De este color tengo que curarme también. Exorcizo el verde en el papel. Le voy quitando significado, le voy dando otro. Olvido lo leído con este color, las palabras, la forma de las letras, la calidad de la caligrafía, las mentiras, las flores, la alegría, el miedo… Ya casi no pienso en eso. Pero cuando escribí que con este color se escriben cosas importantes, dudé.

Tuve dos vidas en las que fui mujer. No han cambiado mucho las épocas. Las mujeres de hoy tienen vidas de hace siglos. Es decir, soy de hace rato. Nos pasan cosas similares. Recuerdo a Cristóbal Jodorowsky diciendo: “Yo hígado. Yo útero. Yo pies”. Soy una sola. Soy consciente de mi unidad, y de lo difícil de entenderlo. “Yo vidas pasadas”. Repito esto como para convencerme. “Yo-vidas pasadas” soy yo: esta vida que trae pegado un sello, un memorial de agravios en el ombligo, y que vino a resolverlo. Ahora que no tengo miedo soy capaz de enfrentar los temores que me acompañaron (o que me acompañan).

Verde claro

Después de escribir lo que sea que vaya a escribir con este hermoso color verde temo que no pueda volver a usarlo.

Con él llené páginas mágicas de responsabilidades en mi agenda del año pasado. Hoy ya no tengo responsabilidades ni agenda. Sobre todo, agenda. Puede que tenga algunas cosas a mi cargo, pero no requieren que las anote, no tienen fecha de entrega ni de caducidad.

Con este color verde escribí cosas sin importancia, pero urgentes. Cosas que si uno no hace, sabe que puede estar en problemas. También dibujé flores.
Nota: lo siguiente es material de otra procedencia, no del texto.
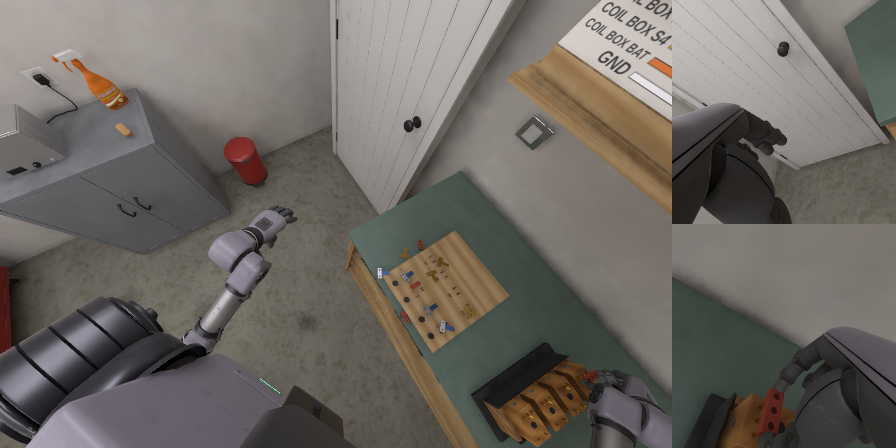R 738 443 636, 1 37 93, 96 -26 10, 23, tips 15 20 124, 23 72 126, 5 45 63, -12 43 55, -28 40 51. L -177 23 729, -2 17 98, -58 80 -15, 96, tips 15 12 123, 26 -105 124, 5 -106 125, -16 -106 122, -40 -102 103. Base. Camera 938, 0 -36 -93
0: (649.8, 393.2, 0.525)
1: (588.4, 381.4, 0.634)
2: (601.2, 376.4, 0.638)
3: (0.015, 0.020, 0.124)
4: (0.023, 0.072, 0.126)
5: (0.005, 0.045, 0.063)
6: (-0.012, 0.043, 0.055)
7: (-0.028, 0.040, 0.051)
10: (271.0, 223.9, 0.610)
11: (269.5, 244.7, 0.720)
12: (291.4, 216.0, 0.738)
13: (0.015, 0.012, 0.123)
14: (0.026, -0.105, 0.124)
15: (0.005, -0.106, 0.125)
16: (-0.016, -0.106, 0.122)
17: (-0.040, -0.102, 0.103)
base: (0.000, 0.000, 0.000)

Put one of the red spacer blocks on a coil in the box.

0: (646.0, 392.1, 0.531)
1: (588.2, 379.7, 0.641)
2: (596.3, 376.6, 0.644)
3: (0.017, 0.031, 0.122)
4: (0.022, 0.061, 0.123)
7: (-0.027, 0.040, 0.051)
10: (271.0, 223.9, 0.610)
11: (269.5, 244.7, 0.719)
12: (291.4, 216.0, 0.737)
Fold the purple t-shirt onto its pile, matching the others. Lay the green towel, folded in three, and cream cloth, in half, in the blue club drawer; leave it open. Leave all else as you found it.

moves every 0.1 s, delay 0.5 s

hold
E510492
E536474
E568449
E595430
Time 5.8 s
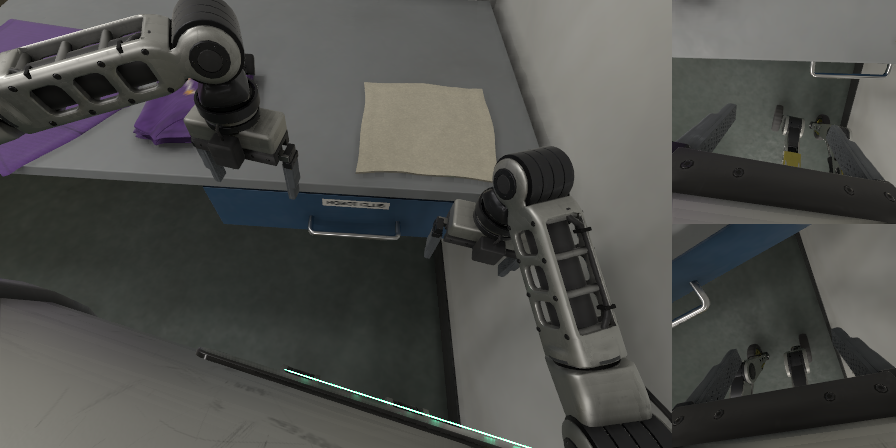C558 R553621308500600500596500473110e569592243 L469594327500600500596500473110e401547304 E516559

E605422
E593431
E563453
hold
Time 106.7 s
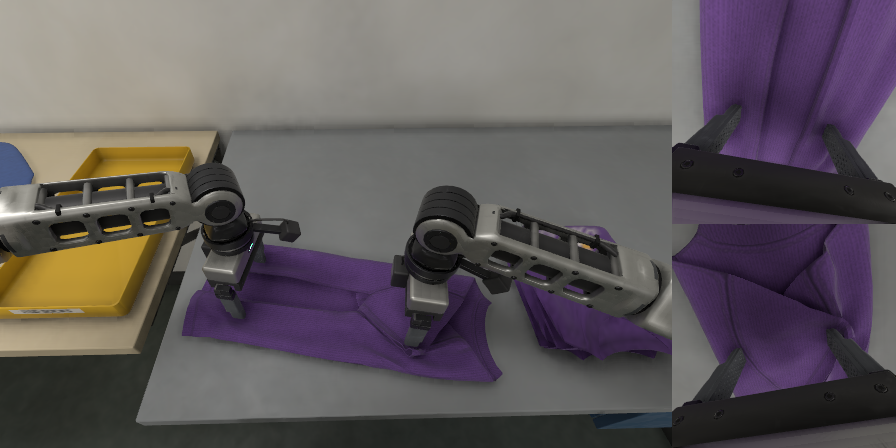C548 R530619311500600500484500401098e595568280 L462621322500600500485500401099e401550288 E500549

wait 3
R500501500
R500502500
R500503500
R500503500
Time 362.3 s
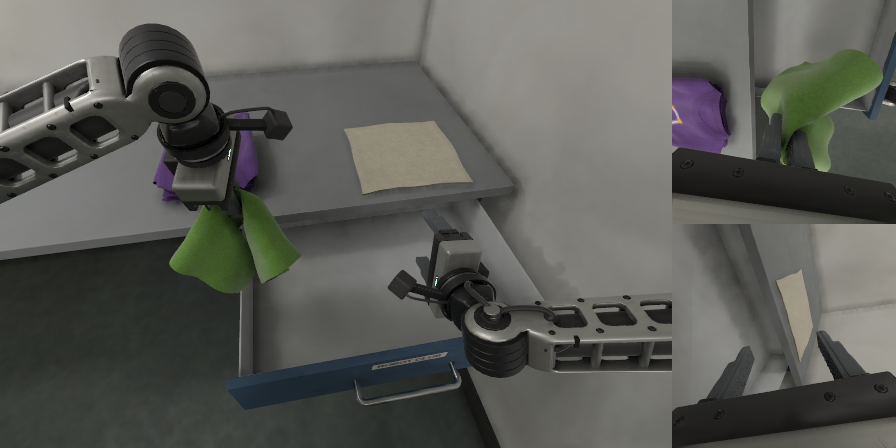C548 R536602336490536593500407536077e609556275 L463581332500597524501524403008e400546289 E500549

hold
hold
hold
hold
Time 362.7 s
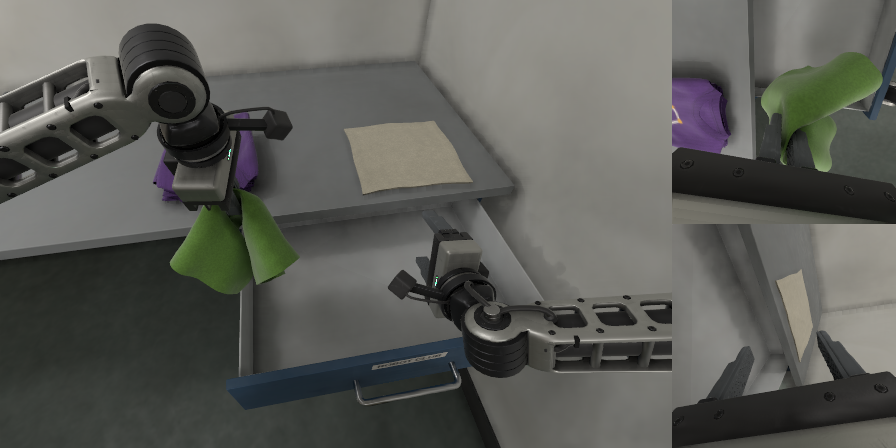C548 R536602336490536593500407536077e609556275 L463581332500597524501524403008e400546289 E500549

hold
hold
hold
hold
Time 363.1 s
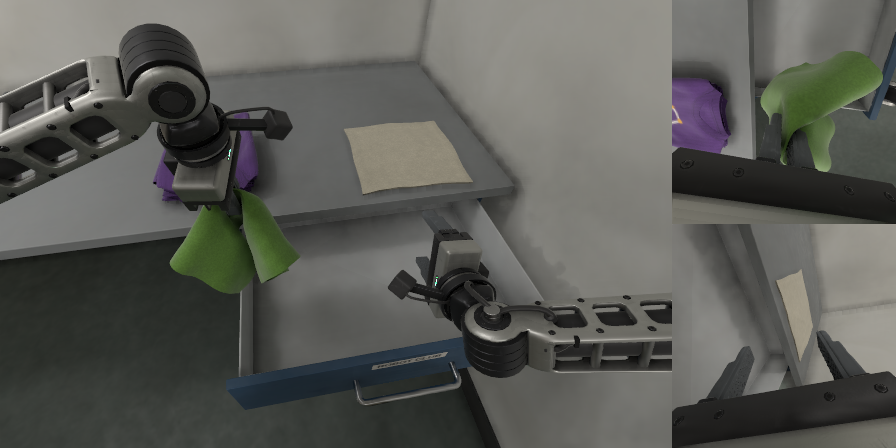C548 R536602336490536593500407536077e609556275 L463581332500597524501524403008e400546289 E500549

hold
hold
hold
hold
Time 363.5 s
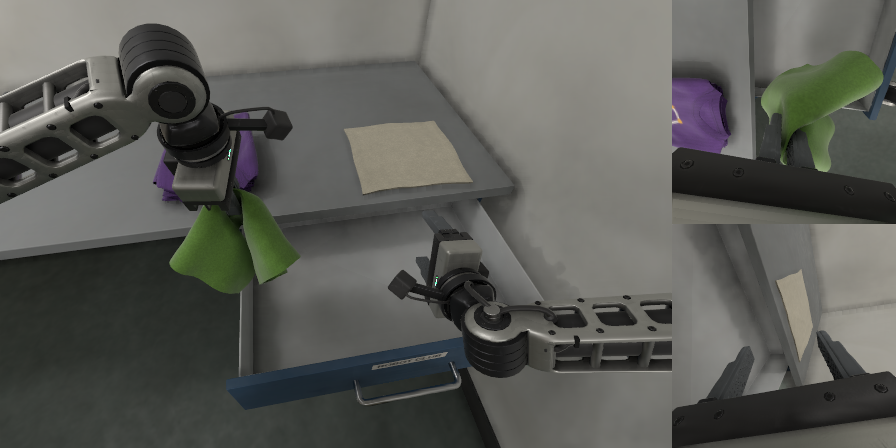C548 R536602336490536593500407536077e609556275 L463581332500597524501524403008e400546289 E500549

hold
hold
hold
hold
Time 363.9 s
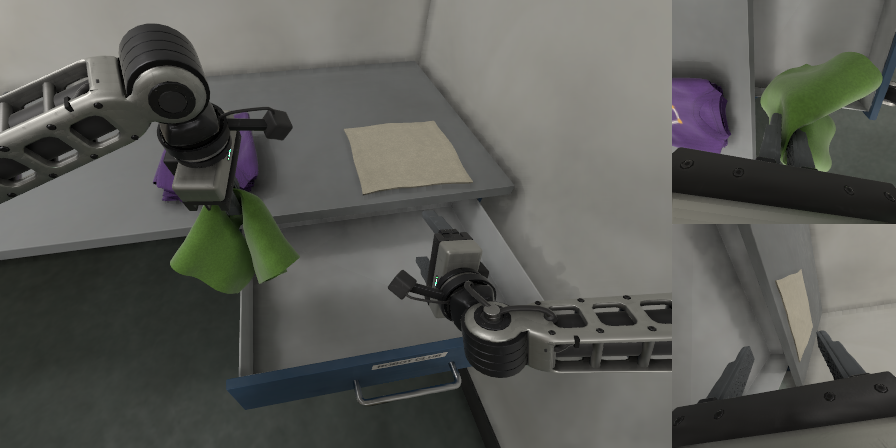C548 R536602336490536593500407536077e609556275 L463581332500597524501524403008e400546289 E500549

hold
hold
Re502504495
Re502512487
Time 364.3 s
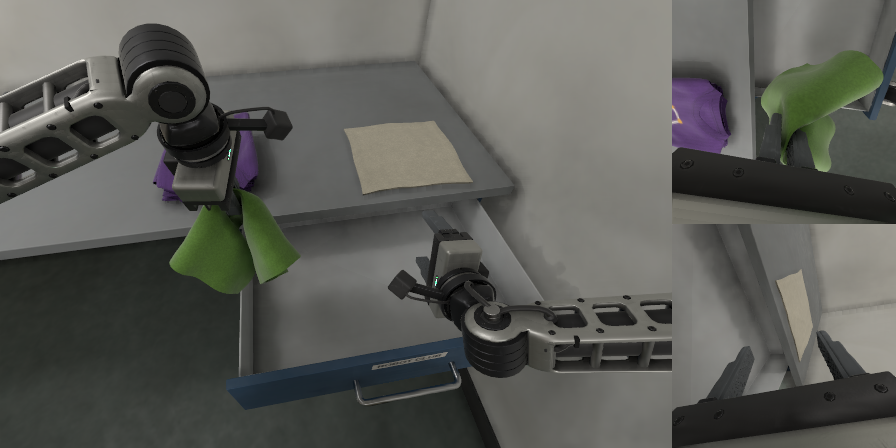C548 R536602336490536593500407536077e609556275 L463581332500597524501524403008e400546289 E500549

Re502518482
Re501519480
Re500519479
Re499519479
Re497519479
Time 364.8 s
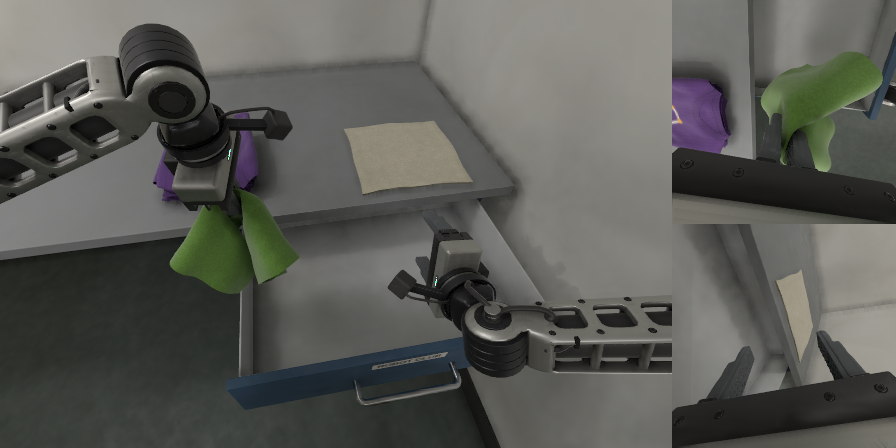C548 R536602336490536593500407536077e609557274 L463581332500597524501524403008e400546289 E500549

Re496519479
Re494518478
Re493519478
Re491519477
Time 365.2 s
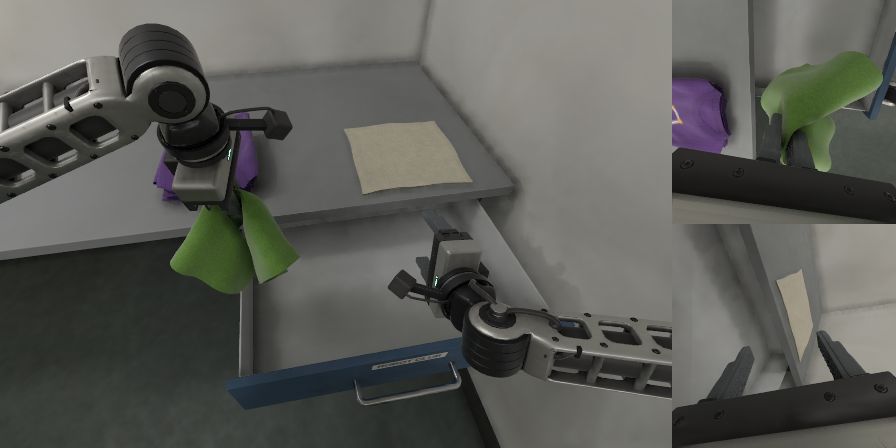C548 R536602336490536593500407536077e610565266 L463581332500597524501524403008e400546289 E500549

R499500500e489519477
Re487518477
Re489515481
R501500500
Una vez también conocí a alguien que dibujaba flores, pero con el verde de las cosas serias. Hasta para eso es importante saber con qué color escribir (o dibujar). Yo hubiera querido también que para esa época, en la que tenía una agenda, supiera qué colores usar y para qué.

La verdad es que el único cuaderno en el que escribo en prosa es éste. Para completar, es el único policromático. Los demás son una maraña de palabras, flechas y símbolos que, a veces, solo entiendo yo. Creo que escribo para reafirmarme y para recordar. Eso cuando se trata de escribirme. A los demás les escribo de vez en cuando. En prosa también.

No puedo ni imaginar lo que pasaría si enviara una carta en mapa conceptual/flujograma/infografía u otra modalidad. Renunciaría a la empresa si tuviera que hacerlo en un computador. No habría modo de hacerme cambiar de opinión. Sería una carta abandonada en el “Asunto”.

De pronto, si la enviara por correo convencional, lo pensaría. Eso sí, dudando en cada flecha si el mensaje se entiende. No podría ser una carta de amor. Podría ser una carta a un amigo, a un primo o a un desconocido. Pero nunca una carta de amor. La de cupido es la única flecha que se entiende entre dos. Las demás serían siempre un motivo de discusión. Pero ya. Basta de estas suposiciones inútiles que no van a ninguna parte. Como dije, este verde sensacional sirve para escribir este tipo de cosas.

Lila

La hora es así de clara como este pálido lila. El sol, a este lado del mundo, brilla resplandeciente aún cuando hay nubes en el cielo. Parece que va a llover porque una nube gris y extensa se expande y no se ha disuelto. No sé si las nubes se disuelven. Quizá no.

Hay tantas cosas que no sé ni sabré… (suspiro). Lo que sé es que hoy, justamente, tengo una certeza y un recuerdo. A veces un vacío de montaña rusa, a veces un vacío de hueco.

Pienso en esos días de olor a cardamomo y especias dulces, en lo dulces que fueron. Pienso en el presente como una elevación del pensamiento, aunque sea un pasado reciente, y tengo más preguntas que respuestas instantáneas. Tengo una ilusión ilusa y vaga, como si fuera una certeza premeditada. Pienso en si es real o inventada. ¿Cómo puede uno saber tantas cosas? Es una fe inesperada en mí, que soy tan racional para unas cosas, y tan sentimental para otras. Tengo preguntas del “qué hubiera pasado si…” que son las preguntas menos importantes aunque las que más nos inquietan. Quiero creer, y eso puede ser un problema. Quiero todo, y yo soy así de simple.

Ilustración de Isabela Acosta

El cuaderno de colores se escribe a mano sobre un cuaderno de Jardín Publicaciones, de Humberto Junca Casas.